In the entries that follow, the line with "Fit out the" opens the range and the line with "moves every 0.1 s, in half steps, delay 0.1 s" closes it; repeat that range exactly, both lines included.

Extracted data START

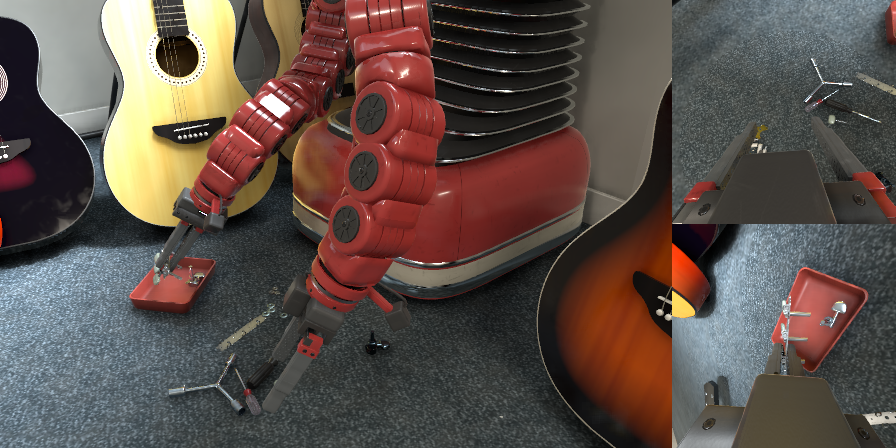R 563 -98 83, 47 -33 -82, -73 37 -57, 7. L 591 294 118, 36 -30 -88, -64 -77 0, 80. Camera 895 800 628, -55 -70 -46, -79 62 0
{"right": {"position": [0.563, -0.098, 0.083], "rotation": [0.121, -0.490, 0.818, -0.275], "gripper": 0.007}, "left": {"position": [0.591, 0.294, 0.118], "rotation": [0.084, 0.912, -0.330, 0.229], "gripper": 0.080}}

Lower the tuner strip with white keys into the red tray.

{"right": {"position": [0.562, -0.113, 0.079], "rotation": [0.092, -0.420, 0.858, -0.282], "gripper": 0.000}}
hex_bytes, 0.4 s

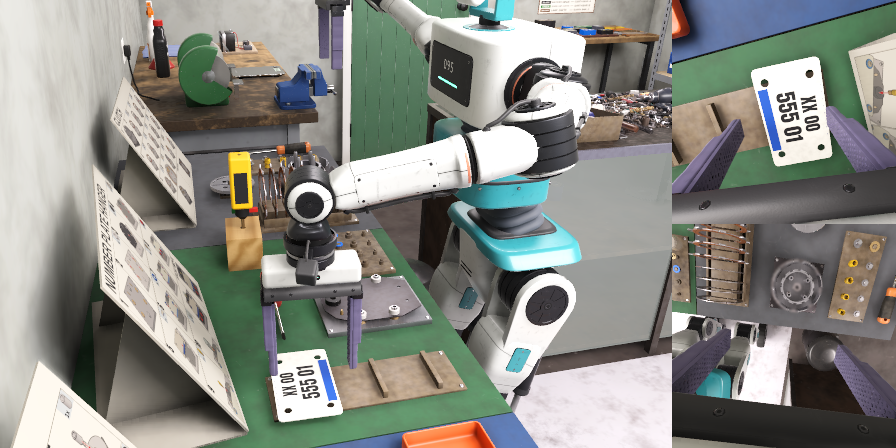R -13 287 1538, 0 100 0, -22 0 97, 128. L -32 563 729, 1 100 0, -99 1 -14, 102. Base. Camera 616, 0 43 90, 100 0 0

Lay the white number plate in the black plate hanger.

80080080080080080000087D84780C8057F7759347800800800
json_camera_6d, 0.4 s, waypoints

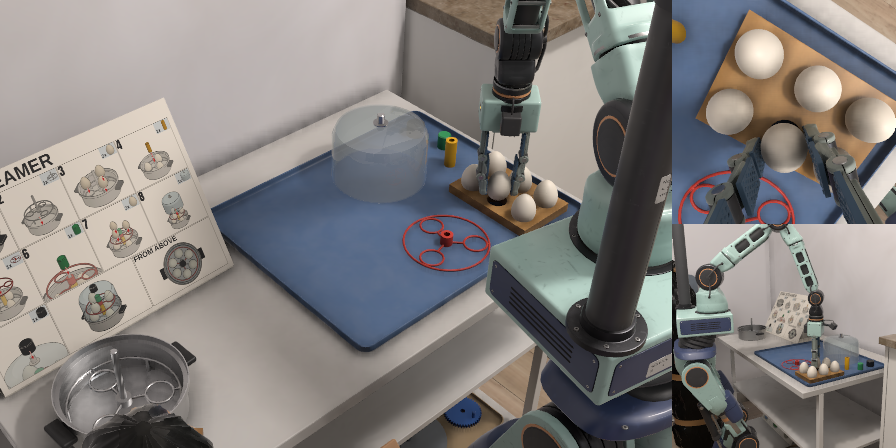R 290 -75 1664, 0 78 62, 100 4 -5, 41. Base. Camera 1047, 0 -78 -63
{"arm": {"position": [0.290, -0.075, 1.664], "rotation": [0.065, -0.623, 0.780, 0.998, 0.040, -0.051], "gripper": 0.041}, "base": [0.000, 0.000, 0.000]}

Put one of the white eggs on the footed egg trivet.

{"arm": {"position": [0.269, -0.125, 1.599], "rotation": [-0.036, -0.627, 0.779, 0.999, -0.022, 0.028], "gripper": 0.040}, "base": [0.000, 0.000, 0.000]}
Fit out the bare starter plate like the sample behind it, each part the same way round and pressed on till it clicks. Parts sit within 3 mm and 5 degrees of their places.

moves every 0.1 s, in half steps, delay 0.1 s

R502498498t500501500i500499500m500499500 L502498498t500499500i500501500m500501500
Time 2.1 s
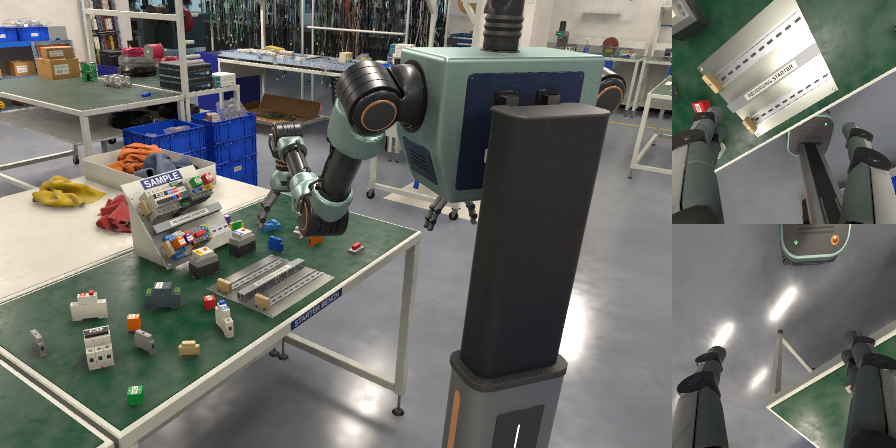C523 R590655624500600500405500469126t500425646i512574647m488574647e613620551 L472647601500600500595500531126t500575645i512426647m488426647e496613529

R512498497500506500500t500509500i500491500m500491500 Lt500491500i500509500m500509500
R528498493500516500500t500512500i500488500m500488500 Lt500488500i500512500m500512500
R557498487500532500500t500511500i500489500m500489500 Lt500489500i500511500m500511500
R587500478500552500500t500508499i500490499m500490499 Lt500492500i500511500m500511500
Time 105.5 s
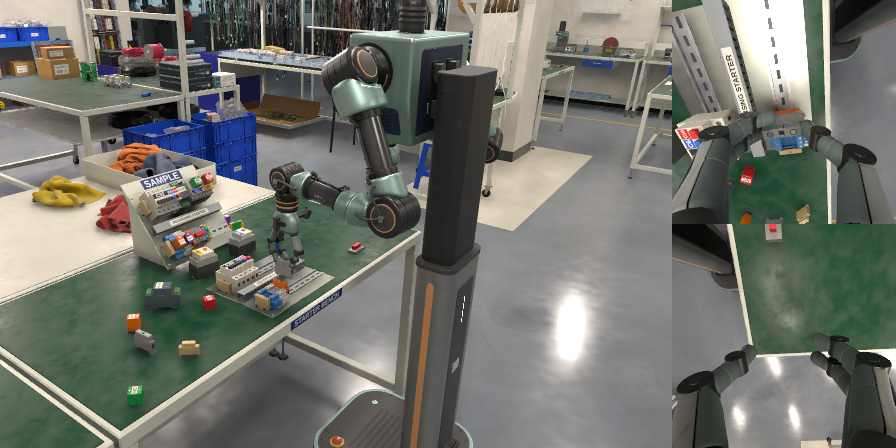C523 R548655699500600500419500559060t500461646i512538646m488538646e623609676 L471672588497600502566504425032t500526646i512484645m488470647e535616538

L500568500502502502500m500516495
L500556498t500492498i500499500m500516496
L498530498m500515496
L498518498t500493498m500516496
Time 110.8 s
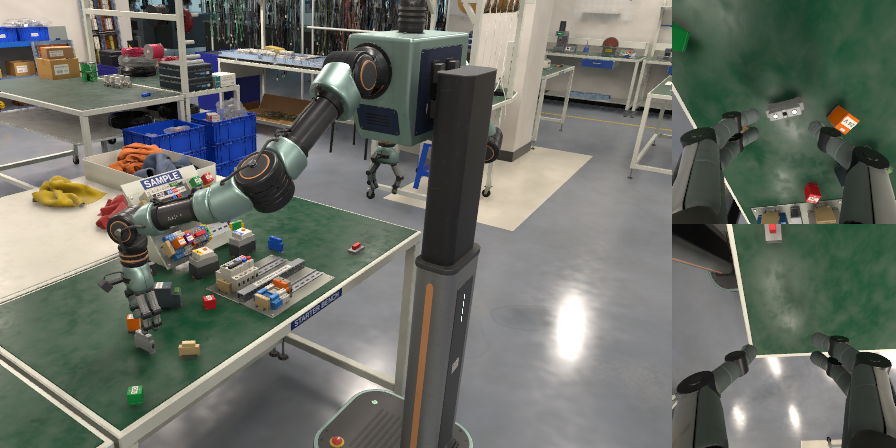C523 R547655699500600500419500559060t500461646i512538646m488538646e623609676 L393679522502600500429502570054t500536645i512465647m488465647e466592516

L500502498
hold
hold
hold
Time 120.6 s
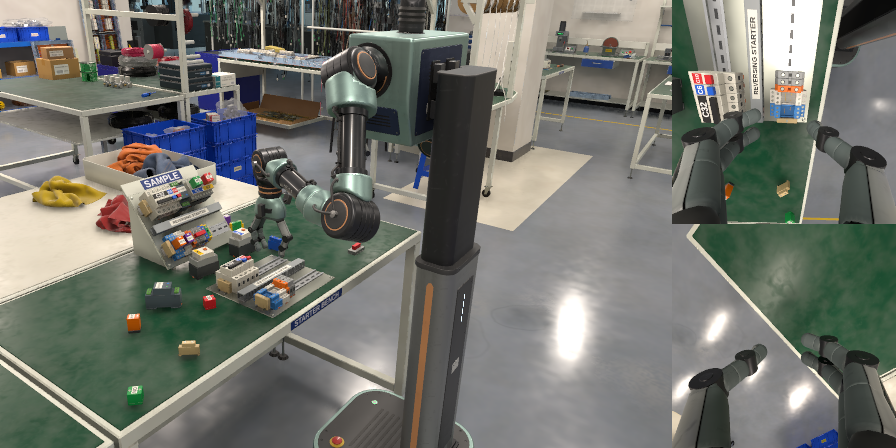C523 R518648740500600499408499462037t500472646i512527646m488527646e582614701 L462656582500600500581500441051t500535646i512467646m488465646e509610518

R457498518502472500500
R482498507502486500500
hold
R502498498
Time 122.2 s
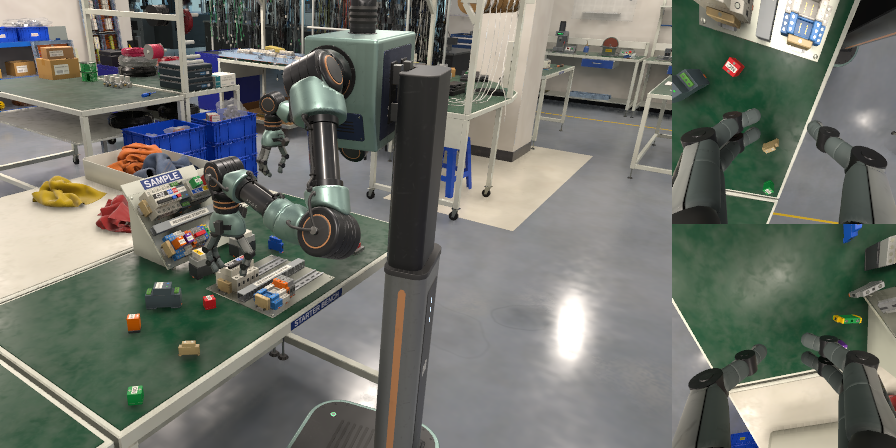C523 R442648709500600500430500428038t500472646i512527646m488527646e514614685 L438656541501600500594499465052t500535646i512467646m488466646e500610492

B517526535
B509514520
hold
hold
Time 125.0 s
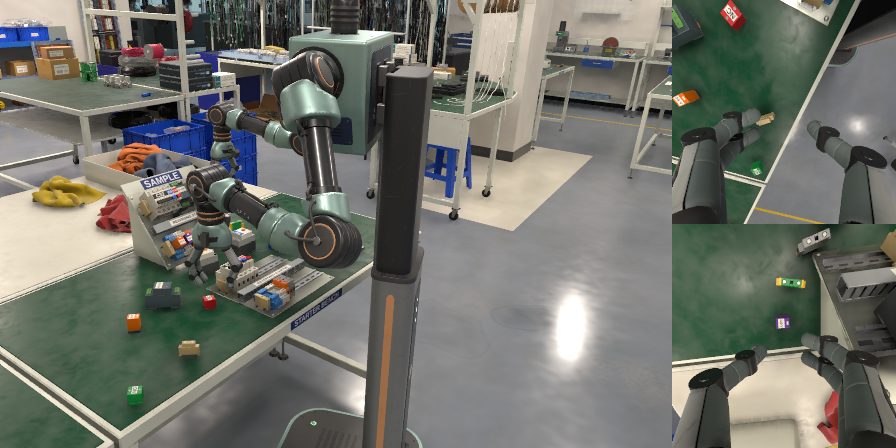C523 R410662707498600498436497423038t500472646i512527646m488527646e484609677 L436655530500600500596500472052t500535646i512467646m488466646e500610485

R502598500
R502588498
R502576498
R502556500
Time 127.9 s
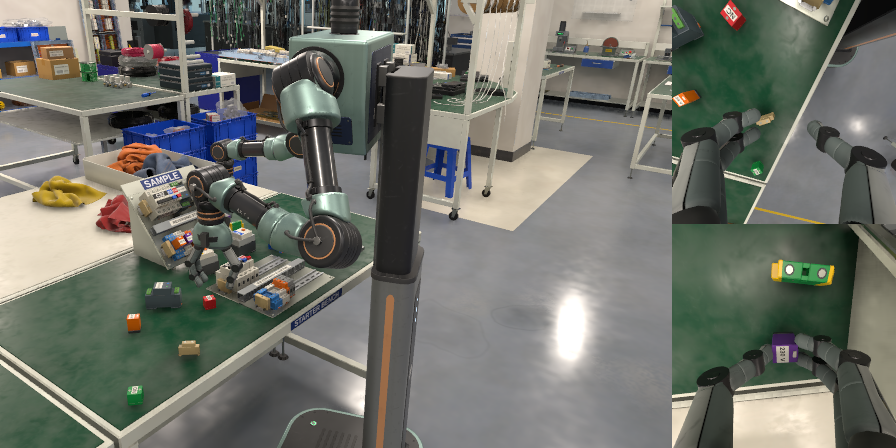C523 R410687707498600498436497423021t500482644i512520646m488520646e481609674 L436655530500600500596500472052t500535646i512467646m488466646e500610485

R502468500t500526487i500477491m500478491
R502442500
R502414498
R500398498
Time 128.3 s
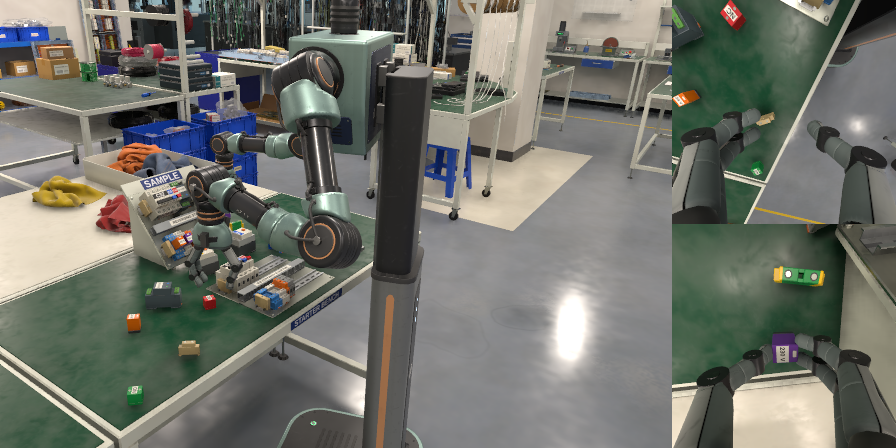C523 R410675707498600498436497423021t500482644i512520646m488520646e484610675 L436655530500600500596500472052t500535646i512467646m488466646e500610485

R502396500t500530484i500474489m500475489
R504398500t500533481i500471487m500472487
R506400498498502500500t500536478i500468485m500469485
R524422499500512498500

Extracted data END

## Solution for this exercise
Fit out the bare starter plate like the sample behind it, each part the same way round and pressed on till it clicks. Parts sit within 3 mm and 5 degrees of their places.

moves every 0.1 s, in half steps, delay 0.1 s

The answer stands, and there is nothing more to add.